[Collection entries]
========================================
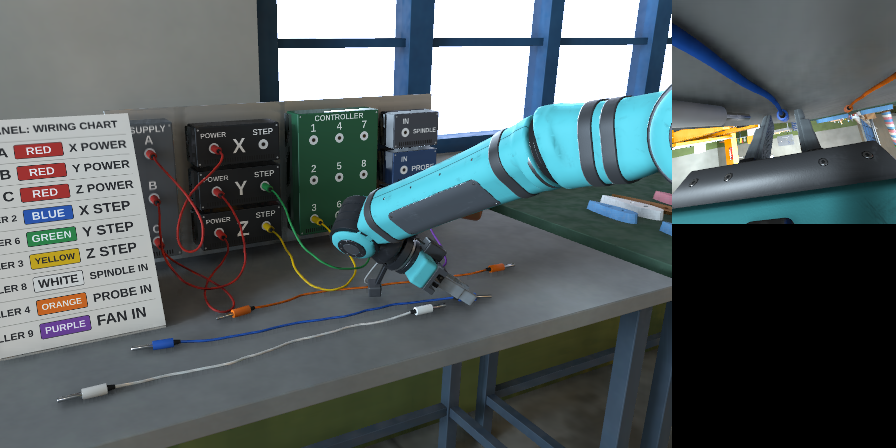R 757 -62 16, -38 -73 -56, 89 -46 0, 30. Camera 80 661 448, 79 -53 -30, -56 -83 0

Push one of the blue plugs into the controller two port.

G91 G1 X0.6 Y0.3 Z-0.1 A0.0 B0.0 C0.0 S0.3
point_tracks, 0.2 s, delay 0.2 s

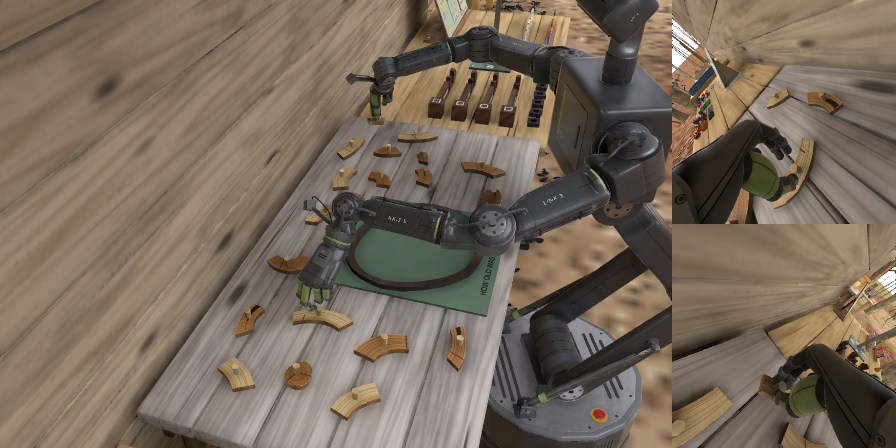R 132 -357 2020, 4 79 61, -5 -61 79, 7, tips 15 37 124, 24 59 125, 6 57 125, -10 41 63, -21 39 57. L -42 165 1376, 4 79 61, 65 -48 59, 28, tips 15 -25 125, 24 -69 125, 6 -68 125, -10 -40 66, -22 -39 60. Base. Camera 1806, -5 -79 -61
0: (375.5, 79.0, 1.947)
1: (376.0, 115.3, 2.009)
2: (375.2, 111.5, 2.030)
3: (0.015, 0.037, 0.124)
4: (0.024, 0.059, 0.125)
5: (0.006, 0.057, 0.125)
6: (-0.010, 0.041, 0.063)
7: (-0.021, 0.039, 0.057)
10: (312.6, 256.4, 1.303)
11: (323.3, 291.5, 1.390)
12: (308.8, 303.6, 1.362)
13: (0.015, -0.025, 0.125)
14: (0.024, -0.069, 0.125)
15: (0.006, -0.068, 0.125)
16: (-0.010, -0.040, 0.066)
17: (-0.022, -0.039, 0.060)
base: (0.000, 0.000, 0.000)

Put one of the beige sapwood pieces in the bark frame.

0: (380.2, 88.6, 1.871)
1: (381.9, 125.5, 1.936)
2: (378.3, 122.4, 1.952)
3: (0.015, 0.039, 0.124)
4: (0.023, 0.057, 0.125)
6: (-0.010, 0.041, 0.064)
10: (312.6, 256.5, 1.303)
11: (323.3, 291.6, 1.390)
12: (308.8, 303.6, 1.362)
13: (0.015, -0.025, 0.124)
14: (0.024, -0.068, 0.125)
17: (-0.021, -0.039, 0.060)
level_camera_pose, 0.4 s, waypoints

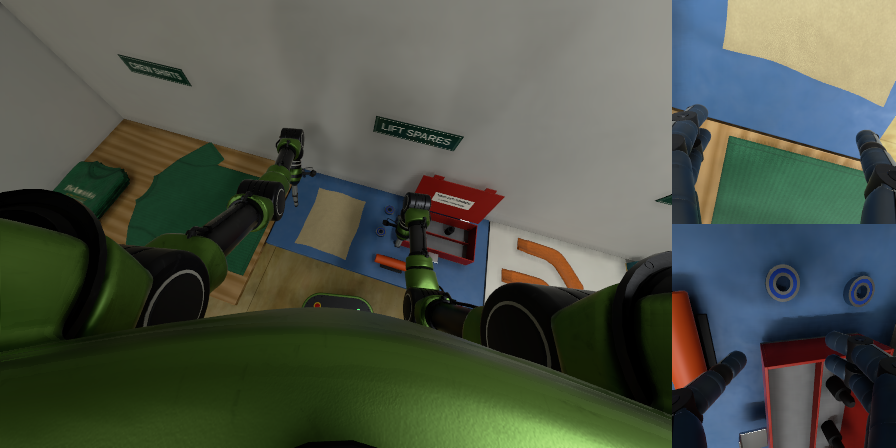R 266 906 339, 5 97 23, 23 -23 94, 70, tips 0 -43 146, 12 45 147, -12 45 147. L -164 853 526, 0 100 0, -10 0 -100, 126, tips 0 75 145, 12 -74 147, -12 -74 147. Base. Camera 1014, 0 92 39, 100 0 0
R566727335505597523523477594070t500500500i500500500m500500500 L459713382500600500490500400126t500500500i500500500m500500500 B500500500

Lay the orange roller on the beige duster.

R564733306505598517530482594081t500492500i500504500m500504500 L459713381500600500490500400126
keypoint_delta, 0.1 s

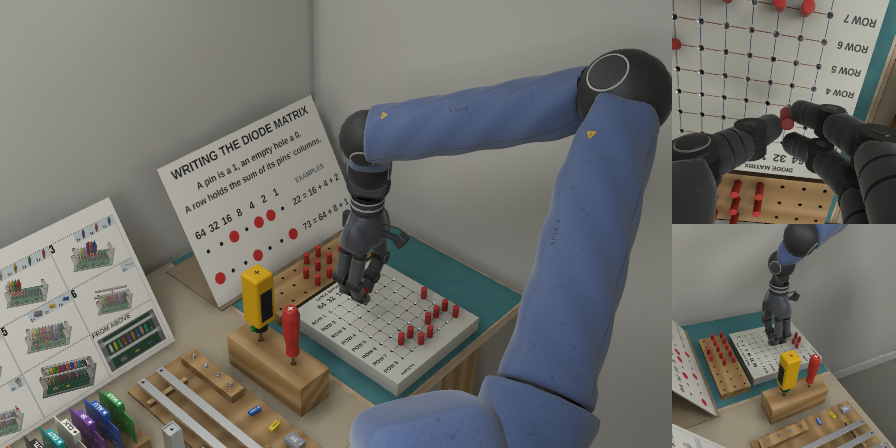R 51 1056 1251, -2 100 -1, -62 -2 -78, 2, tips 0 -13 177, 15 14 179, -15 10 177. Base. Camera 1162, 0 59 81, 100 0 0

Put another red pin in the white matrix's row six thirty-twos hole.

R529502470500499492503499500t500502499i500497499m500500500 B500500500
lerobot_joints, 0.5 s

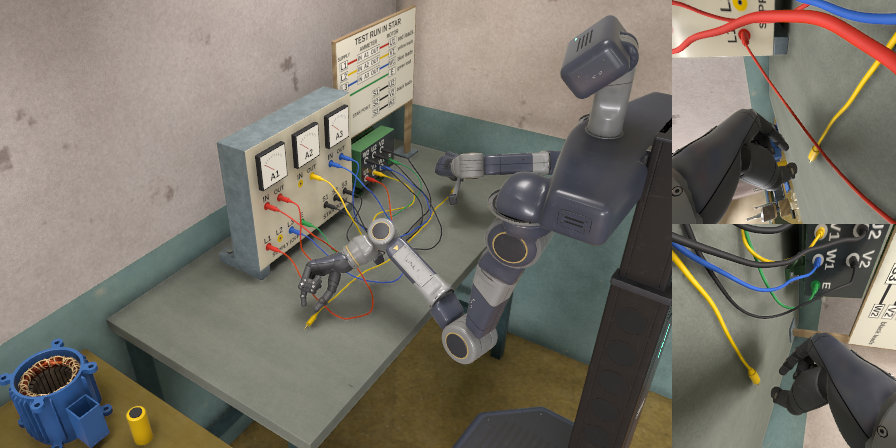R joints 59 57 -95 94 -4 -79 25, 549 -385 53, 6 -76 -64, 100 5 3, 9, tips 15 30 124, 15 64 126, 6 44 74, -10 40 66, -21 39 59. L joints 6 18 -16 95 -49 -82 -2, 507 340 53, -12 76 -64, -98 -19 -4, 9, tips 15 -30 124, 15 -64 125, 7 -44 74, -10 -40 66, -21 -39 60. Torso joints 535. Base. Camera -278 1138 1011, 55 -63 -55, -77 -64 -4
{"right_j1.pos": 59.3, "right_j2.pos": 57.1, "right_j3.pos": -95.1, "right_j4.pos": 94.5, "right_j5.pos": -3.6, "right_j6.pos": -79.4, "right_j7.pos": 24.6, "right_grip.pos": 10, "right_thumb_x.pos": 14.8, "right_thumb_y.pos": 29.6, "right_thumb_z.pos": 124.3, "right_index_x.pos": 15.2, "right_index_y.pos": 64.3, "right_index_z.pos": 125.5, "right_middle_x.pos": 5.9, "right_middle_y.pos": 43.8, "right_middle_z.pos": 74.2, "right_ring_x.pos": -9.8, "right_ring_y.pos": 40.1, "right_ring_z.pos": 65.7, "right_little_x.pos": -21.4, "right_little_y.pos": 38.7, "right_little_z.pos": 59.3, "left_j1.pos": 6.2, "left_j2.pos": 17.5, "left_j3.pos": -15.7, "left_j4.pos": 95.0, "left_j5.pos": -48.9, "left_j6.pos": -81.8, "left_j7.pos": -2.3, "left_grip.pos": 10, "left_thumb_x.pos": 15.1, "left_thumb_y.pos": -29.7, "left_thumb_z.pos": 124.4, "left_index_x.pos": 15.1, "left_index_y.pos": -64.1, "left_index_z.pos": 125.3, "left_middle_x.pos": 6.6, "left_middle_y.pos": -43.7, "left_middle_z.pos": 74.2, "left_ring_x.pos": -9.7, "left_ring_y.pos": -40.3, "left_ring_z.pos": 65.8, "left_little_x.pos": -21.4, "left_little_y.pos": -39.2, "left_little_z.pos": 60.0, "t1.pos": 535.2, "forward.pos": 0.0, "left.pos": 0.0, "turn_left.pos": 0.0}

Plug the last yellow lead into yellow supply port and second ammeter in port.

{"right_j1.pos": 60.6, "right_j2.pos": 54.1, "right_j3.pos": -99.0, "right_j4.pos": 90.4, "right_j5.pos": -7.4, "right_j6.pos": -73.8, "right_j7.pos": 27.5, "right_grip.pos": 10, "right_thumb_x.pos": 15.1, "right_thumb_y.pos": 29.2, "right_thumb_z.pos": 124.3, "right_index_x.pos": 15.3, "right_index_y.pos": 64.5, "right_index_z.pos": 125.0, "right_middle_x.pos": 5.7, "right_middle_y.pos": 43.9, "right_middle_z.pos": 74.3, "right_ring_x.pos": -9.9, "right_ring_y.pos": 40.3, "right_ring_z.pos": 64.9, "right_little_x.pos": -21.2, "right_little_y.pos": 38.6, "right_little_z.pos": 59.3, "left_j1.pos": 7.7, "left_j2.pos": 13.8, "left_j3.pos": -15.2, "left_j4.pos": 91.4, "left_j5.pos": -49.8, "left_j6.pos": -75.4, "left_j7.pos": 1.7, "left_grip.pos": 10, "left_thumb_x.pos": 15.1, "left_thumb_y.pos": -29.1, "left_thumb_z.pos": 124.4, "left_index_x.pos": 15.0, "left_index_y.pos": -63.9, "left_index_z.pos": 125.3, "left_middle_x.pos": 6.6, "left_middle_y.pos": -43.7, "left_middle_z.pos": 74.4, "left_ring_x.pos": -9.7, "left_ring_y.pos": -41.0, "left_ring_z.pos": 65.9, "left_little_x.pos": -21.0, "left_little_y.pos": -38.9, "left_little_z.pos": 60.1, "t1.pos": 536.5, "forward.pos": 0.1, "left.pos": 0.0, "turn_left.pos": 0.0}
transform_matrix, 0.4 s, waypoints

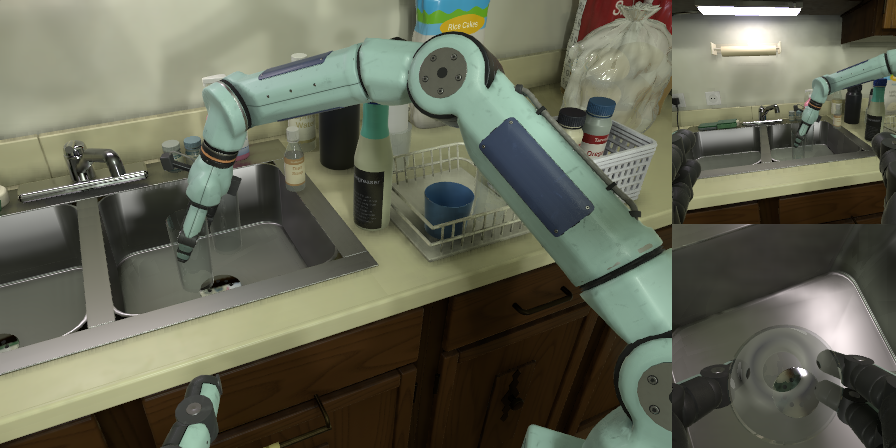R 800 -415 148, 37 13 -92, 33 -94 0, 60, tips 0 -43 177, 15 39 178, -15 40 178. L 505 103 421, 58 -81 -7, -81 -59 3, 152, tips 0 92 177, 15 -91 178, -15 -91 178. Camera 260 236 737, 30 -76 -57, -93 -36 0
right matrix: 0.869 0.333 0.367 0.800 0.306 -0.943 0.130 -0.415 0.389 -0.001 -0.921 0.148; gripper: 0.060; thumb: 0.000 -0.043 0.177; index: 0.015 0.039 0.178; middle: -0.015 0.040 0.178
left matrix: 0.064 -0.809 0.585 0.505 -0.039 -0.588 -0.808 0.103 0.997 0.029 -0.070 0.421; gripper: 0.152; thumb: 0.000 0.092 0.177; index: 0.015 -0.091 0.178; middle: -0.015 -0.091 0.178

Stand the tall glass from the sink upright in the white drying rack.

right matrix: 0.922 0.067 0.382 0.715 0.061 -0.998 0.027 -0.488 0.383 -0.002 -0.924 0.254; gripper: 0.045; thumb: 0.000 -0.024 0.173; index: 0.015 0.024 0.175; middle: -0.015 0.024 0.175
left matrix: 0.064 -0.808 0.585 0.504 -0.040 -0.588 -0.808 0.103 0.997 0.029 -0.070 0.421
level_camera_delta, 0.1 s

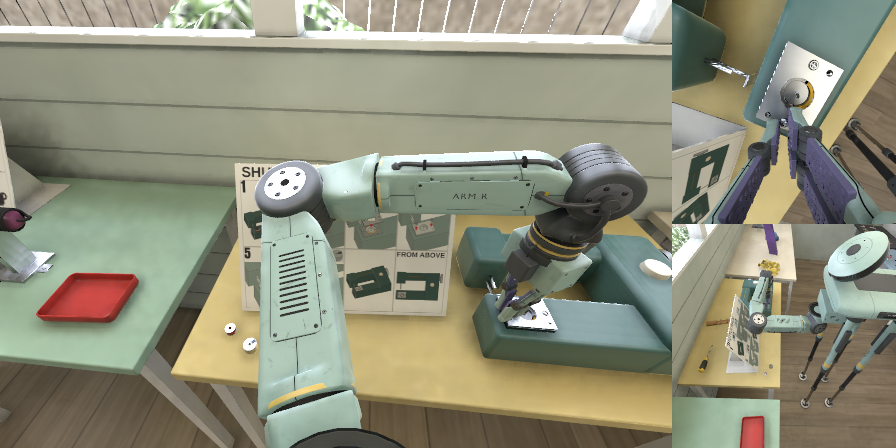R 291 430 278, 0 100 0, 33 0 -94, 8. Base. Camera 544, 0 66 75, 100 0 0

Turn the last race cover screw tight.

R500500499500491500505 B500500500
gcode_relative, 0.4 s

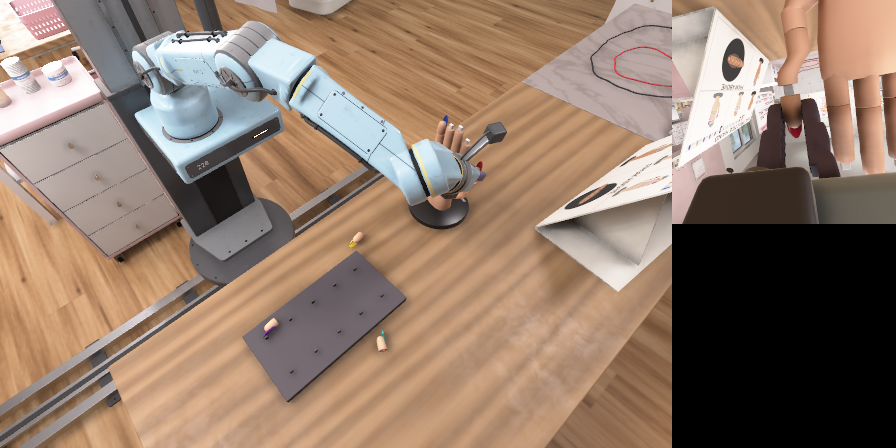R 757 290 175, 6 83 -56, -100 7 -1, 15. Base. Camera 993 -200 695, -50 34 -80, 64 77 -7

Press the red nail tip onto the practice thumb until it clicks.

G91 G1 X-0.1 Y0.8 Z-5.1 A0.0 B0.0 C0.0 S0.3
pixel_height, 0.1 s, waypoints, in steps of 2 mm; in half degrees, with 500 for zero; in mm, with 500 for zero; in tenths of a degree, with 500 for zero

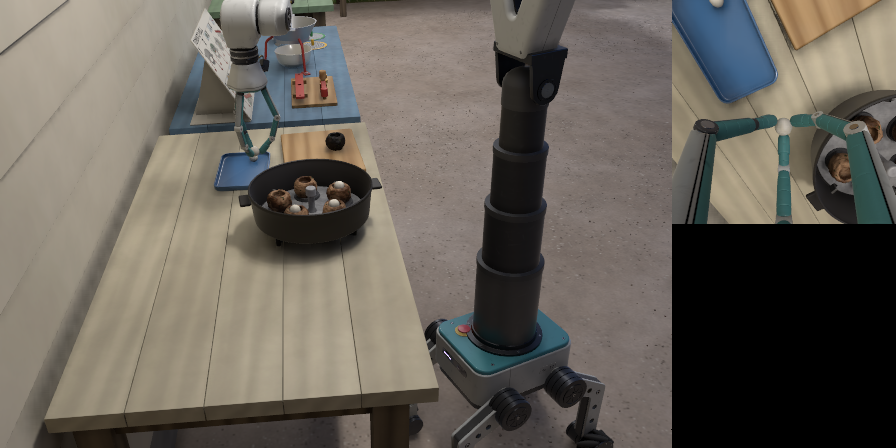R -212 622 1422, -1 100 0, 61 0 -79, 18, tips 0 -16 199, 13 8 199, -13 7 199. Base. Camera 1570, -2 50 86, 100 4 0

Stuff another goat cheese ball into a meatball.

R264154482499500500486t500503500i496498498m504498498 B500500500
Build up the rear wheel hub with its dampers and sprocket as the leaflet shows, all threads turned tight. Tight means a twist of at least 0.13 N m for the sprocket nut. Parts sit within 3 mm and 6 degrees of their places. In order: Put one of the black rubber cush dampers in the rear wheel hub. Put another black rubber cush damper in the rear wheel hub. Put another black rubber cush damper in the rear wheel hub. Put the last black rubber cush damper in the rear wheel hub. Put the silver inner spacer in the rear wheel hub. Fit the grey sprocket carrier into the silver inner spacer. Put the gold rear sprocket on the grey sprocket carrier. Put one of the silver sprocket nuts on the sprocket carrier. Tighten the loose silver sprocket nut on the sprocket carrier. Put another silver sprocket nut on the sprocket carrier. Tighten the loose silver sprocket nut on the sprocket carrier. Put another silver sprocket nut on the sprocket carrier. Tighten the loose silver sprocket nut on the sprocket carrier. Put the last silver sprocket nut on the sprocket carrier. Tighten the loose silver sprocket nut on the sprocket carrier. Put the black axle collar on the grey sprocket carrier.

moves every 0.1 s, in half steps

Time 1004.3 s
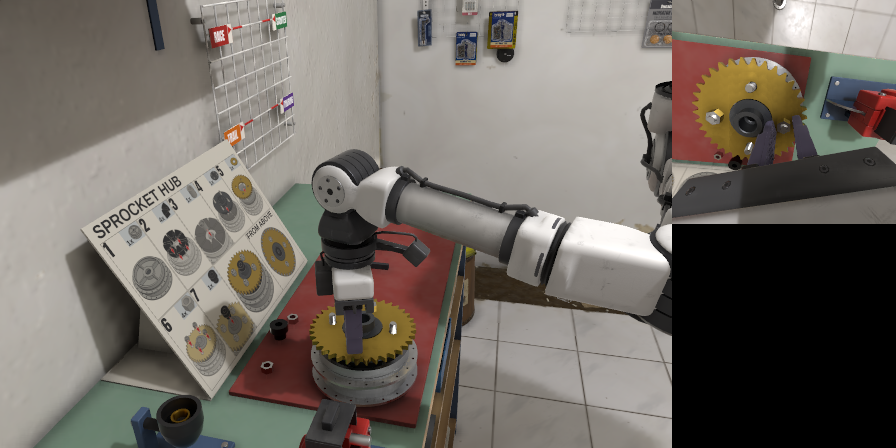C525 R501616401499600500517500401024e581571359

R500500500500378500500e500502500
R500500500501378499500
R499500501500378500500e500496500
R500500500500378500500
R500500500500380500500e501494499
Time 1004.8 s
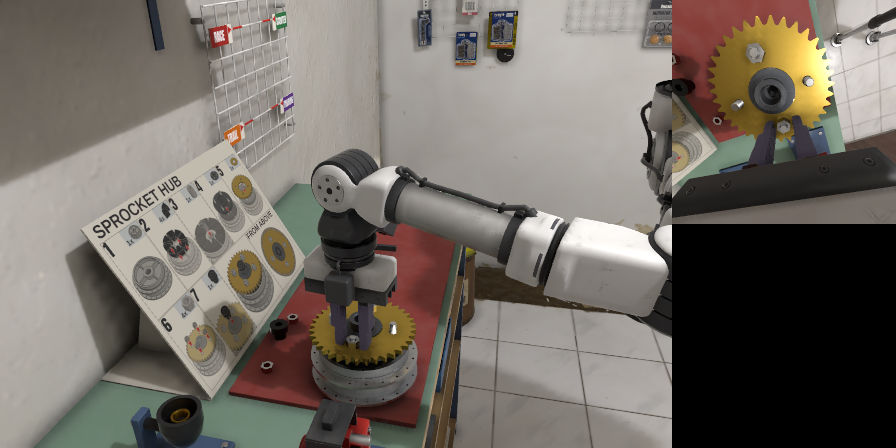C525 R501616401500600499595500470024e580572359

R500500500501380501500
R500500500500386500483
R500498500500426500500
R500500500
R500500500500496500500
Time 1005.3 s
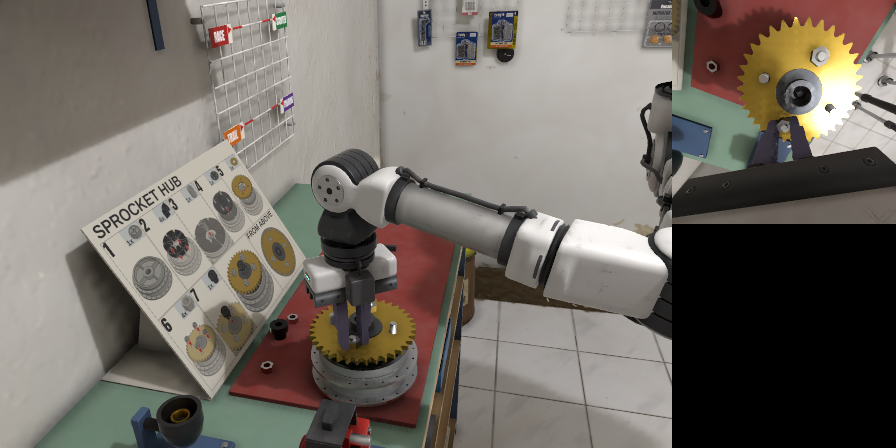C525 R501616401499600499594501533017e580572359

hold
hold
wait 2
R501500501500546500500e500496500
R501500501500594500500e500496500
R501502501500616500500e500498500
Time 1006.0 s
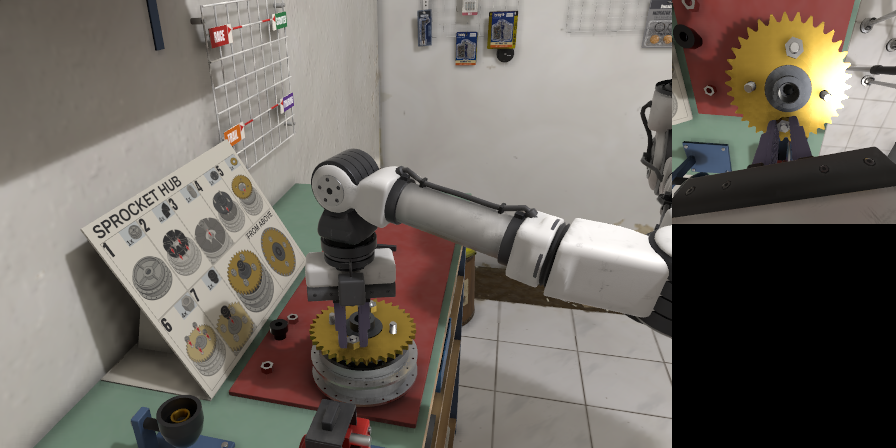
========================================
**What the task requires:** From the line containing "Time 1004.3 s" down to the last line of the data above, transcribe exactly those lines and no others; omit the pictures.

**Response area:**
Time 1004.3 s
C525 R501616401499600500517500401024e581571359

R500500500500378500500e500502500
R500500500501378499500
R499500501500378500500e500496500
R500500500500378500500
R500500500500380500500e501494499
Time 1004.8 s
C525 R501616401500600499595500470024e580572359

R500500500501380501500
R500500500500386500483
R500498500500426500500
R500500500
R500500500500496500500
Time 1005.3 s
C525 R501616401499600499594501533017e580572359

hold
hold
wait 2
R501500501500546500500e500496500
R501500501500594500500e500496500
R501502501500616500500e500498500
Time 1006.0 s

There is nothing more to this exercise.